Few crimes expose the deeper fault lines of power, entitlement and gendered vulnerability as starkly as acid attacks. According to the Acid Survivors Foundation (ASF), Pakistan continues to witness roughly 200 such cases every year.

Despite the existence of stringent legislation and enhanced sentencing frameworks, the persistence of this violence reveals a sobering reality: the crisis is not the absence of law, but the absence of certainty in enforcement. In criminal justice systems, it is not the severity of punishment that deters crime, but the inevitability of its application.

Acid attacks are calculated instruments of coercion, retaliation and control, designed to permanently disfigure and psychologically dismantle the victim. Yet their persistence cannot be understood solely through the lens of individual intent; it must be situated within a system in which law exists in the abstract but weakens in practice. Investigations are often delayed or inadequately conducted, with limited forensic capacity to properly handle chemical violence. Police response mechanisms remain inconsistent, and evidence collection is frequently compromised at the earliest stages of reporting.

According to the Acid Survivors Foundation (ASF), failures in acid violence cases extend beyond investigation into prosecution.
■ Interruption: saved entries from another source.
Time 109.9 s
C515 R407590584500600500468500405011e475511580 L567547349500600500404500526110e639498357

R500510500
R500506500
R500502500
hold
Prosecutorial capacity is often overstretched and lacks the specialised expertise required for complex chemical assault cases, meaning prosecutions tend to fail not on questions of guilt but on procedural breakdowns that erode the chain of causation over time. Survivors are left to navigate prolonged legal processes while enduring severe physical and psychological trauma, frequently compounded by social pressure and intimidation that deters the pursuit of justice. Beyond the courtroom, the continued informal availability of acid in loosely regulated markets sustains the cycle of violence.
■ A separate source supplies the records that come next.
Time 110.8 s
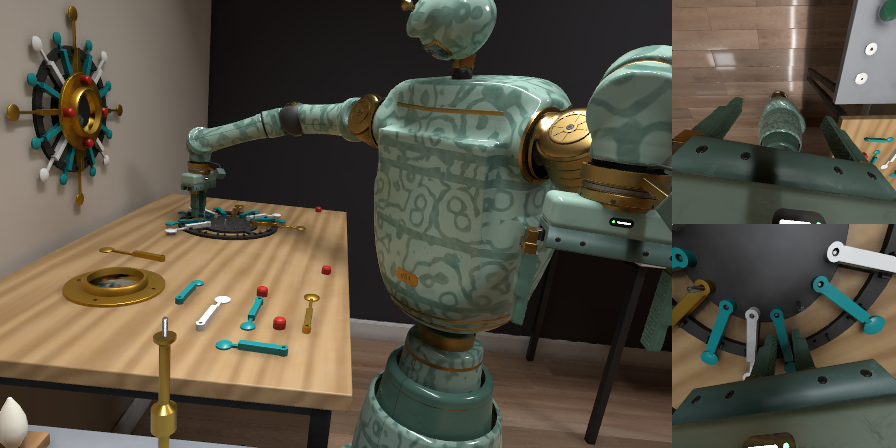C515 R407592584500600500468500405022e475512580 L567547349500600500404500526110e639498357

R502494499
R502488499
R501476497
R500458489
The recent case of Dr Mahnoor, a young doctor at Civil Hospital Quetta, brings these systemic weaknesses into sharp relief. Attacked within her workplace by a hospital employee, she suffered severe acid burns to her face and upper body. Although she received immediate emergency treatment and was later transferred for specialised care, the incident highlights a deeper institutional vulnerability: even spaces presumed to be safe are not insulated from gendered violence.

Dr Mahnoor’s case is not an exception in its brutality, but in its visibility, reflecting how ordinary settings can become sites of extraordinary harm when deterrence fails. Within the same incident, the intervention by Abdul Razzaq, a hospital worker who rushed to save her and sustained burns himself, is a reminder of individual courage in moments of institutional absence. But it also highlights a troubling structural truth: protection should not depend on spontaneous heroism.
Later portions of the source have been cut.